Конечно, приходится вновь напомнить: это литературный памятник, то есть та разновидность исторического источника, в которой точность фактов, включая точность всякого рода приведенной цифири, — не на высоте. Яркие образы, пафос, христианская мораль гораздо важнее для автора, нежели низкие приметы жизни земной. Так что пользоваться данными приведенного выше перечисления можно с оговоркой: их точность под вопросом. Даже с точки зрения обыденного здравого смысла они выглядят сомнительно: слишком уж много круглых цифр… Да и подсчет урона в «младших дружинниках» выводит на цифру, принадлежащую полю чистого фэнтези: 253 тысячи воинов. Потери подобного уровня в мировой истории войн появляются не ранее фронтовых операций Первой мировой войны и станут обыденностью лишь в годы Второй мировой.
Но, допустим, хотя бы счет «бояр» принимается на веру и признается отчасти соответствующим реальным потерям русского воинства. Суммируем: 543 боярина. Разумеется, если соотносить с эпохой Московского царства, то опять получится фэнтези. До периода первых Романовых в боярах одновременно ходило человек десять — чуть меньше, чуть больше, но никаких 40 бояр столица России не знала. Соответственно, 60 бояр из Звенигорода и 70 бояр из Можайска — это столь же фантастично, как если бы у современной России кто-либо обнаружил боевой флот из 70 звездолетов. Но если видеть в боярах XIV века младший командный состав, то есть военачальников уровня десятника или нечто в этом роде (сержантов, прапорщиков, лейтенантов, переводя в современную терминологию), то цифирь выглядит уже несколько более правдоподобно. Мог ли выставить Можайск 700 ратников? Если считать одну лишь дружину удельно-княжескую, то вряд ли (700 дружинников — это целая армия среднеевропейского небольшого государства), а вот вместе с «охотниками»-добровольцами, возможно, и был способен.
Но главное тут, конечно, вовсе не число погибших,
Исследователь А. А. Горский, опираясь на этот источник, а также на другие литературные и, в меньшей степени, на летопись, реконструировал список городов и князей, давших свои рати для участия в Куликовской битве[244]

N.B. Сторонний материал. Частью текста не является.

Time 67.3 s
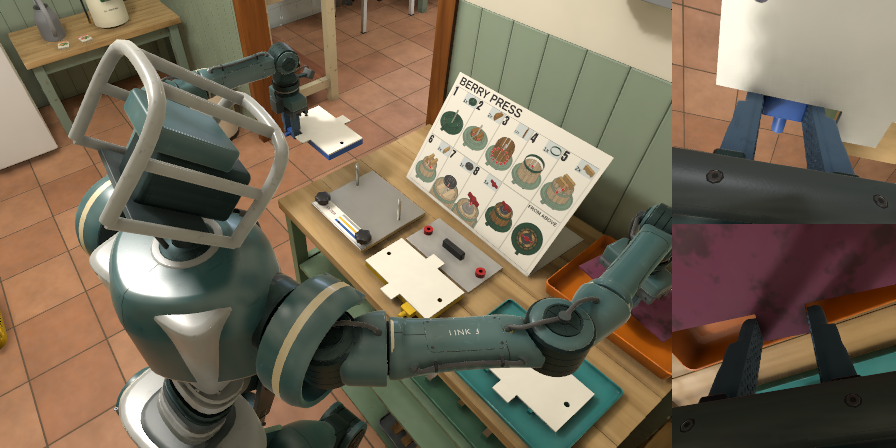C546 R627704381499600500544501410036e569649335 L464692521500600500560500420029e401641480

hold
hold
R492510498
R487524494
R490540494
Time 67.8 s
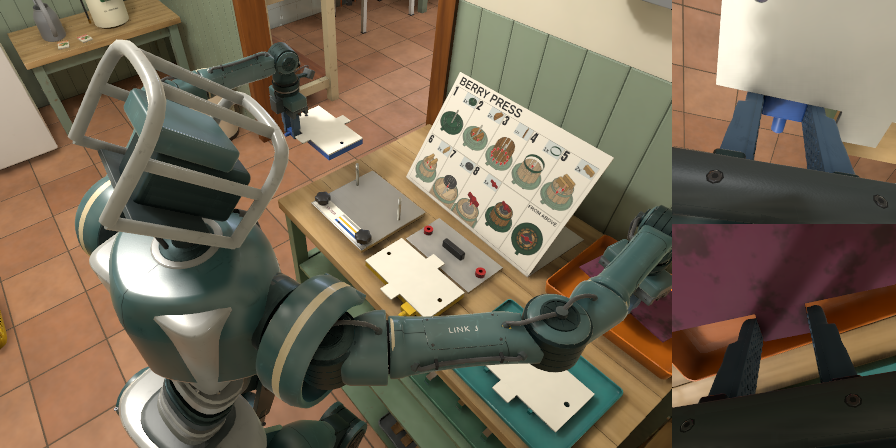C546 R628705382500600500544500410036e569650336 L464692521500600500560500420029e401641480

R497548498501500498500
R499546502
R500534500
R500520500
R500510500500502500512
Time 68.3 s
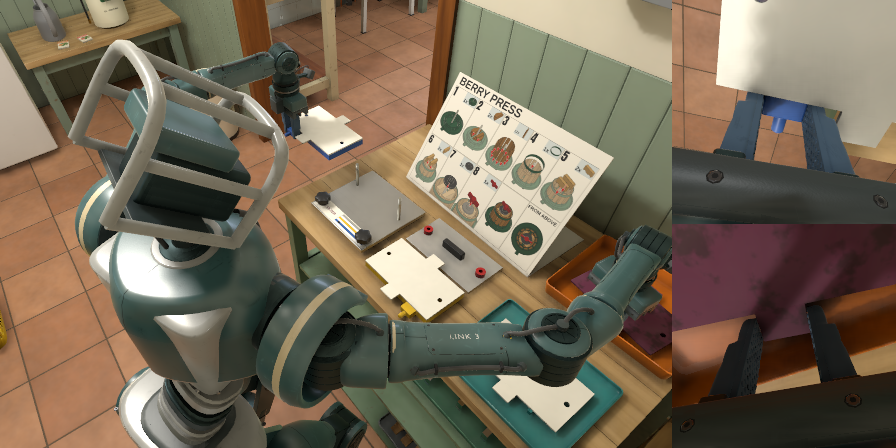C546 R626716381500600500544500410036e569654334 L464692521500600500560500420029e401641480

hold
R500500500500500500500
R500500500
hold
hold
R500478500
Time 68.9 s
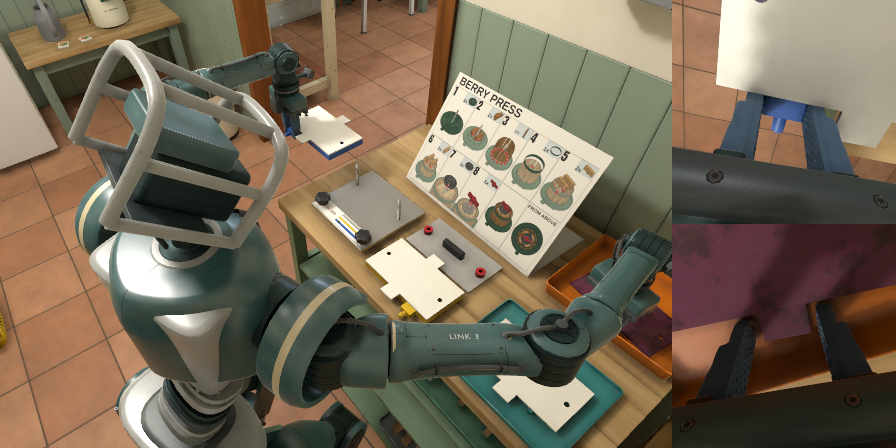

.Существует еще одна методика подсчета численности русского воинства, которая ниже и будет применена. Она страдает гипотетичностью, как и все прочие методики, а потому результаты ее применения также следует ставить под сомнение, как и в предыдущих случаях. Но за неимением более совершенных орудий исследования и этот способ приближения к истине должен быть использован. Как говорится, на безрыбье и рак — рыба.
Итак: от грандиозного похода царя Ивана IV на Полоцк в 1562–1563 годах сохранился подробный список поместной конницы, где сообщается, сколько ратников выставляют служилые корпорации того или иного города[245]
. Иначе говоря, становится понятно, каковы мобилизационные возможности Руси на период через 180 лет после Куликовской битвы. Конечно, эти возможности могли заметно возрасти… но ведь не на порядок же, не в пять раз и даже, думается, не в три раза, учитывая те беды и потери, через которые страна прошла с 1380 по 1562 год. Конечно, специалисты до сих пор спорят: указаны в списке Полоцкого похода только помещики или же их боевые холопы также записаны с ними (если не записаны, тогда численность надо как минимум удвоить). Конечно, в документах XVI века указаны только те, кто был призван для участия в полевой кампании, а гарнизонных служильцев сохранили на местах, но ведь и при Дмитрии Донском в поле вышли не все, кто-то остался «при стенах».Зато одно можно сказать точно: как в 1380 году, так и в 1562-м государство формировало полевую армию на пределе мобилизационных ресурсов. А это очень серьезная черта сходства.
Иными словами, сравнение, со всеми оговорками, возможно. Оно имеет смысл.